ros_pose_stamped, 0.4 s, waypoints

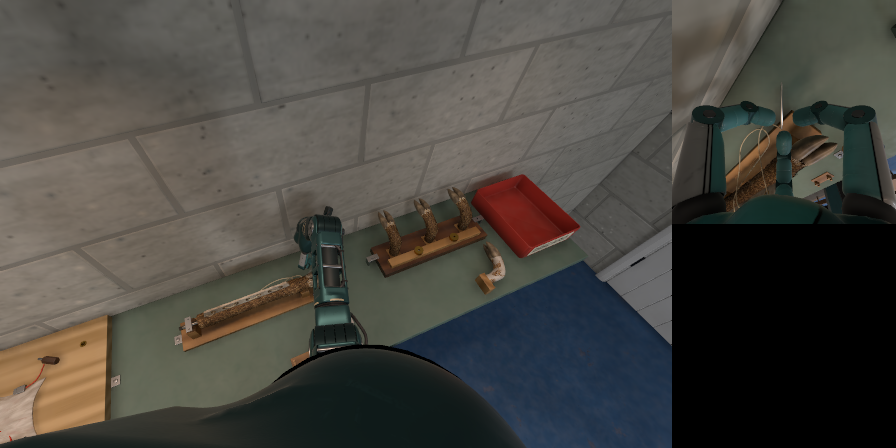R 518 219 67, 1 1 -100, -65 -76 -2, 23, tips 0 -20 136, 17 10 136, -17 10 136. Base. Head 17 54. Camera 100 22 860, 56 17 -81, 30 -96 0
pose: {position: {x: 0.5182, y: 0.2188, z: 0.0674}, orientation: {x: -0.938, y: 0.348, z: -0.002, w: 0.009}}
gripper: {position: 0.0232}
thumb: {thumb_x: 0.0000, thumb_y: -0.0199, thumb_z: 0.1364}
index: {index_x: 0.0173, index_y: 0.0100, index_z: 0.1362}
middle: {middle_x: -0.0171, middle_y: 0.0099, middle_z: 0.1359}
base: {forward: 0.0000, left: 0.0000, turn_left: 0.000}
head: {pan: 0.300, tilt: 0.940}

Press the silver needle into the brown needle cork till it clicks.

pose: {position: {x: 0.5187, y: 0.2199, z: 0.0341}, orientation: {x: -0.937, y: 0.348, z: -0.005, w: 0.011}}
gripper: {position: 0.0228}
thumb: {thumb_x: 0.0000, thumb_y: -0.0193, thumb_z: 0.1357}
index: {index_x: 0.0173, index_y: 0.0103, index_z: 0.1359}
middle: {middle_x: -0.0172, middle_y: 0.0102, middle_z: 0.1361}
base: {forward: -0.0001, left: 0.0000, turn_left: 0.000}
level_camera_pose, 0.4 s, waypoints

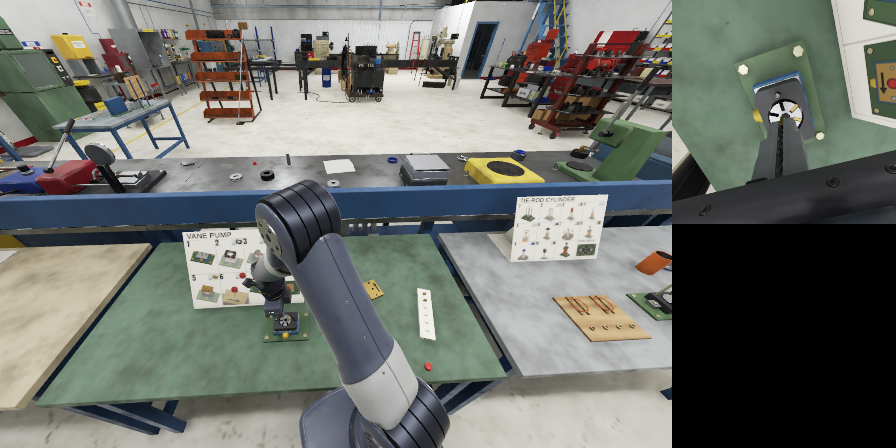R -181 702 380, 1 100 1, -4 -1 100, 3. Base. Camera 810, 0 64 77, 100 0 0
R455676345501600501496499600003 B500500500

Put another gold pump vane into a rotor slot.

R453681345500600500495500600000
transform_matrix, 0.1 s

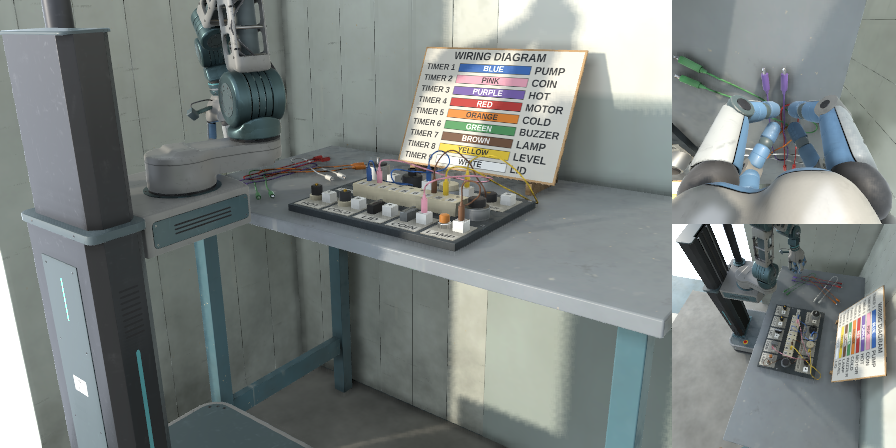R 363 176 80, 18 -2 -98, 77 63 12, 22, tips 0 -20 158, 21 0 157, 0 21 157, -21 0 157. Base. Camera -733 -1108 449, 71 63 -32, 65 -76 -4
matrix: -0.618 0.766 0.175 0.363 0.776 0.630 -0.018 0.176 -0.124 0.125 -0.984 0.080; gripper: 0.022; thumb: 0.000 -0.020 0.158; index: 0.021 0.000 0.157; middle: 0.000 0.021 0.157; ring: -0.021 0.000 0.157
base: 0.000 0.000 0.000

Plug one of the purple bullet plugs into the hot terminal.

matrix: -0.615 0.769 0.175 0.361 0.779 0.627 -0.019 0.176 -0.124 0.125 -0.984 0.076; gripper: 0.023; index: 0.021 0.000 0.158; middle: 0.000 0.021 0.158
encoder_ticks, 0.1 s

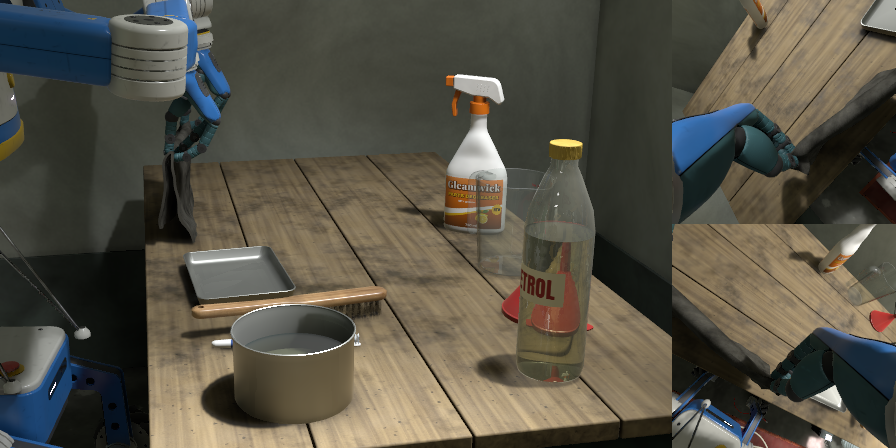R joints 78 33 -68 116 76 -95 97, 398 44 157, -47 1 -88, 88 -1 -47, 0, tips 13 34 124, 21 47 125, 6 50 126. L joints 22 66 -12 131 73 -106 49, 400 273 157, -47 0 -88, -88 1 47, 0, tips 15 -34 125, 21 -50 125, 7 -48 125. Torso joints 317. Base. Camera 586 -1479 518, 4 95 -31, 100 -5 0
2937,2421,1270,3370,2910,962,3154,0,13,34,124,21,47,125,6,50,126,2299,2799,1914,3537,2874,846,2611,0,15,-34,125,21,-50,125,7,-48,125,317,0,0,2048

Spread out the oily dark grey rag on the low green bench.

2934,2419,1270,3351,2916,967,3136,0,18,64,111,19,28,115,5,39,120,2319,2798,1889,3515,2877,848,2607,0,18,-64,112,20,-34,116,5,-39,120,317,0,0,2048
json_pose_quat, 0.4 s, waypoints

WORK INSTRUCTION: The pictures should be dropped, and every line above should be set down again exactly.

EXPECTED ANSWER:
ros_pose_stamped, 0.4 s, waypoints

R 518 219 67, 1 1 -100, -65 -76 -2, 23, tips 0 -20 136, 17 10 136, -17 10 136. Base. Head 17 54. Camera 100 22 860, 56 17 -81, 30 -96 0
pose: {position: {x: 0.5182, y: 0.2188, z: 0.0674}, orientation: {x: -0.938, y: 0.348, z: -0.002, w: 0.009}}
gripper: {position: 0.0232}
thumb: {thumb_x: 0.0000, thumb_y: -0.0199, thumb_z: 0.1364}
index: {index_x: 0.0173, index_y: 0.0100, index_z: 0.1362}
middle: {middle_x: -0.0171, middle_y: 0.0099, middle_z: 0.1359}
base: {forward: 0.0000, left: 0.0000, turn_left: 0.000}
head: {pan: 0.300, tilt: 0.940}

Press the silver needle into the brown needle cork till it clicks.

pose: {position: {x: 0.5187, y: 0.2199, z: 0.0341}, orientation: {x: -0.937, y: 0.348, z: -0.005, w: 0.011}}
gripper: {position: 0.0228}
thumb: {thumb_x: 0.0000, thumb_y: -0.0193, thumb_z: 0.1357}
index: {index_x: 0.0173, index_y: 0.0103, index_z: 0.1359}
middle: {middle_x: -0.0172, middle_y: 0.0102, middle_z: 0.1361}
base: {forward: -0.0001, left: 0.0000, turn_left: 0.000}
level_camera_pose, 0.4 s, waypoints

R -181 702 380, 1 100 1, -4 -1 100, 3. Base. Camera 810, 0 64 77, 100 0 0
R455676345501600501496499600003 B500500500

Put another gold pump vane into a rotor slot.

R453681345500600500495500600000
transform_matrix, 0.1 s

R 363 176 80, 18 -2 -98, 77 63 12, 22, tips 0 -20 158, 21 0 157, 0 21 157, -21 0 157. Base. Camera -733 -1108 449, 71 63 -32, 65 -76 -4
matrix: -0.618 0.766 0.175 0.363 0.776 0.630 -0.018 0.176 -0.124 0.125 -0.984 0.080; gripper: 0.022; thumb: 0.000 -0.020 0.158; index: 0.021 0.000 0.157; middle: 0.000 0.021 0.157; ring: -0.021 0.000 0.157
base: 0.000 0.000 0.000

Plug one of the purple bullet plugs into the hot terminal.

matrix: -0.615 0.769 0.175 0.361 0.779 0.627 -0.019 0.176 -0.124 0.125 -0.984 0.076; gripper: 0.023; index: 0.021 0.000 0.158; middle: 0.000 0.021 0.158
encoder_ticks, 0.1 s

R joints 78 33 -68 116 76 -95 97, 398 44 157, -47 1 -88, 88 -1 -47, 0, tips 13 34 124, 21 47 125, 6 50 126. L joints 22 66 -12 131 73 -106 49, 400 273 157, -47 0 -88, -88 1 47, 0, tips 15 -34 125, 21 -50 125, 7 -48 125. Torso joints 317. Base. Camera 586 -1479 518, 4 95 -31, 100 -5 0
2937,2421,1270,3370,2910,962,3154,0,13,34,124,21,47,125,6,50,126,2299,2799,1914,3537,2874,846,2611,0,15,-34,125,21,-50,125,7,-48,125,317,0,0,2048

Spread out the oily dark grey rag on the low green bench.

2934,2419,1270,3351,2916,967,3136,0,18,64,111,19,28,115,5,39,120,2319,2798,1889,3515,2877,848,2607,0,18,-64,112,20,-34,116,5,-39,120,317,0,0,2048
json_pose_quat, 0.4 s, waypoints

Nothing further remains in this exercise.